C’est une aberration, un testament à la médiocrité d’une franchise qui aurait dû rendre l’âme depuis belle lurette. Greutert, en cherchant à ressusciter Jigsaw, n’a fait que creuser la tombe plus profondément. Les pièges, autrefois symboles de l’horreur inventive, sont réduits à des scènes de torture gratuites. Le personnage de Jigsaw, autrefois terrifiant, est ici transformé en une marionnette pathétique (presque comme Samuel L. Jackson dans Spiral), victime de choix narratifs douteux. Saw X est un film qui ne mérite même pas d’être jeté dans l’oubli, car il ne propose rien d’autre qu’une déception consternante. Ce dixième volet n’est qu’un vestige décomposé, une bêtise qui nous rappelle cruellement que les horreurs des années 2000 sont désormais mieux oubliées.

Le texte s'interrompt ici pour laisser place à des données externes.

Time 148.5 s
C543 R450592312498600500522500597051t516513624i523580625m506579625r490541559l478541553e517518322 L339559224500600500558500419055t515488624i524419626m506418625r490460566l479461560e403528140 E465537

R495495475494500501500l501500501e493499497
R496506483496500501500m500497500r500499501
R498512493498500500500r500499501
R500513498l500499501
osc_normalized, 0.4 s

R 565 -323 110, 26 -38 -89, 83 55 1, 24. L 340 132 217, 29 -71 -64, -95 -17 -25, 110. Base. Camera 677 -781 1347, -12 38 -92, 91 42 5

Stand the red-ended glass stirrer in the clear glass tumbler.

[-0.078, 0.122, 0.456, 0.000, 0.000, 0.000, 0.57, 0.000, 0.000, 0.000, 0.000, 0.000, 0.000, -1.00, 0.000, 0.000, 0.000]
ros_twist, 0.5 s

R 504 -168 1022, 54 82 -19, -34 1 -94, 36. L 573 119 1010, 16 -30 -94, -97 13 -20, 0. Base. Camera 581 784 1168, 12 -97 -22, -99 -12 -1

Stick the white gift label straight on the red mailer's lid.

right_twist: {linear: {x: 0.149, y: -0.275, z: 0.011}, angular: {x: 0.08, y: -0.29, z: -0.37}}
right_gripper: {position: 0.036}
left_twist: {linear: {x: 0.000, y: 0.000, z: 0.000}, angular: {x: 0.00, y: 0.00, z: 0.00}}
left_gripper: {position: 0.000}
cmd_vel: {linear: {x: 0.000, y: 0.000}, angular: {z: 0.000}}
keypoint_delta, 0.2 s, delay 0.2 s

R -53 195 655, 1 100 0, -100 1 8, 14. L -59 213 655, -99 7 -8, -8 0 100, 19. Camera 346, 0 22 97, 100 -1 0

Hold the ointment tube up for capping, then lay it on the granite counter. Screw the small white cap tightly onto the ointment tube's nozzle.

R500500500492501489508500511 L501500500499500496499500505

Saw X de Kevin Greutert, 1h58, avec Tobin Bell, Shawnee Smith, Synnøve Macody Lund – Au cinéma le 25 octobre 2023

3/10
Note de l'équipe
  • Louan Nivesse
    2/10 "C'est nul !"
    Saw X, le naufrage de Kevin Greutert, témoigne de la décadence de la franchise. Jigsaw revient, mais de façon pitoyable. Les pièges macabres sont vidés de leur terreur, l'horreur réduite au sadisme. Greutert enterre la saga plus profondément. Ce film est une déception médiocre, un vestige putride des années 2000.
  • Enzo Durand
    3/10 Simple comme nul
    Alors c’est très nul oui MAIS je trouve les thématiques et les pièges plutôt intéressant sachant qu’on est dans une période post-covid. Donc cette histoire de faux médecins et d’arnaqueurs qui subissent une vengeance je le trouve plutôt originale. Sinon comme toutes les sagas d’horreurs avec un tueur iconique c’est devenu à 100% un opus a prendre de manière comique pour en profiter. On peut trouver ça dommage oui mais perso je pense que c’est une autre sorte de plaisir simplement.
  • JACK
    3/10 Simple comme nul
    Saw X tente un retour aux bases mais ne retrouve jamais la porosité de ses ainés. Alors, si le casting original revient pour des pièges toujours plus crades et que les trucages fonctionnent encore, la saga accueille l'un de ses volets les moins inspirés.